Lightning strikes generate extremely hot temperatures that break apart nitrogen and oxygen molecules in the air. This molecular disruption creates nitrogen oxide, nitrogen dioxide (NO₂), and other types of nitrogen oxide gas. These are some of the same air pollutants that cars, power plants, and other fossil fuel combustion generates. In turn, nitrogen oxides create ozone pollution.
"Lightning globally makes up 10 to 15 percent of total nitrogen oxides released into the atmosphere," University of Maryland atmospheric scientist Kenneth Pickering said in a statement.
While there is significantly more human-generated pollution in the atmosphere, lightning releases nitrogen oxides at much higher altitudes.
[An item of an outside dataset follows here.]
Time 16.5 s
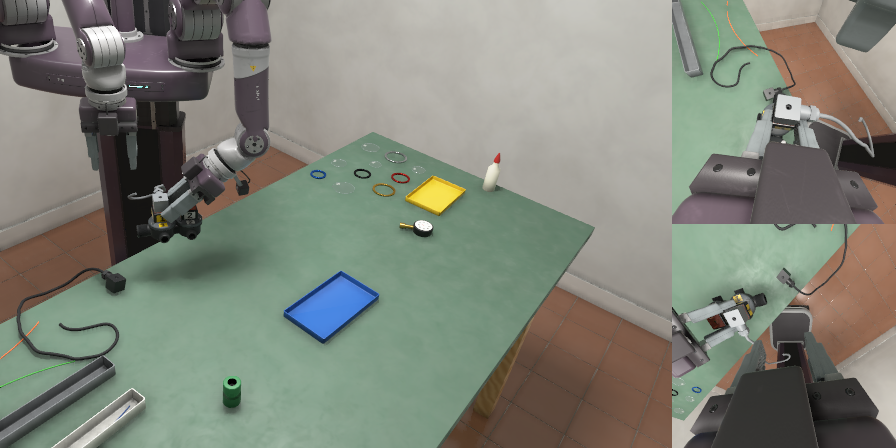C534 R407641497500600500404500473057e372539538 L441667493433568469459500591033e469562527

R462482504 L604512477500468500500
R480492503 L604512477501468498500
At these heights, lightning can create ozone, a pungent, pale blue gas. More ozone can lead to more air pollution in the upper atmosphere, the same way that car exhaust generates ozone pollutants near the ground.
Sometimes, the ozone lightning creates can be transported down to Earth's surface, affecting the air quality hundreds of miles away from the original storm. This effect is generally exacerbated during the summer, when temperatures climb higher and more ozone is produced.
"Lightning's effects on climate during the summer season are comparable to anthropogenically [human] created nitrogen oxides, which is why we wanted to study storms during June," explained atmospheric research scientist Dale Allen.
However, lighting doesn't just create this high-level atmospheric pollution. It also triggers the formation of hydroxyl radicals. These important molecules help cleanse the Earth's atmosphere by breaking down greenhouse gases like methane and background levels of ozone pollution that didn't originate from a more local, human-produced source.
So, how does this mix of air cleaning hydroxyl radicals and air polluting ozone unfold in the atmosphere?
To find out, Allen and Pickering used data captured by NASA's Tropospheric Emissions: Monitoring of POllution (TEMPO) instrument. TEMPO was launched in 2023 and tracks air pollutants from 22,000 miles above the Earth.
In late June, the team carefully monitored thunderstorms as they moved across the eastern United States using TEMPO. Typically, the satellite tracks air pollutants every hour. Instead, Pickering and Allen's experiment took measurements of the nitrogen dioxide associated with each storm at 10-minute intervals.
By measuring nitrogen dioxide every 10 minutes, they observed the complicated atmospheric processes happening live inside of each thunderstorm.
"This is the first time this kind of research has been conducted at such a temporal frequency," Pickering said. "Thunderstorms evolve on a rapid basis. They often build up, intensify, and die within an hour's time. These short interval observations give us better snapshots of what actually happens during a storm."
With this experiment and data from NOAA's Geostationary Lightning Mapper satellite instruments, the team counted lightning flashes as they happened. According to Allen, this provides "a more accurate idea of how much nitrogen dioxide each flash of lightning produces during a storm and how long it sticks around afterward."
Additionally, the experiment offers insight into the chain reaction that connects the polluting nitrogen oxides to the air-cleaning hydroxyl radicals.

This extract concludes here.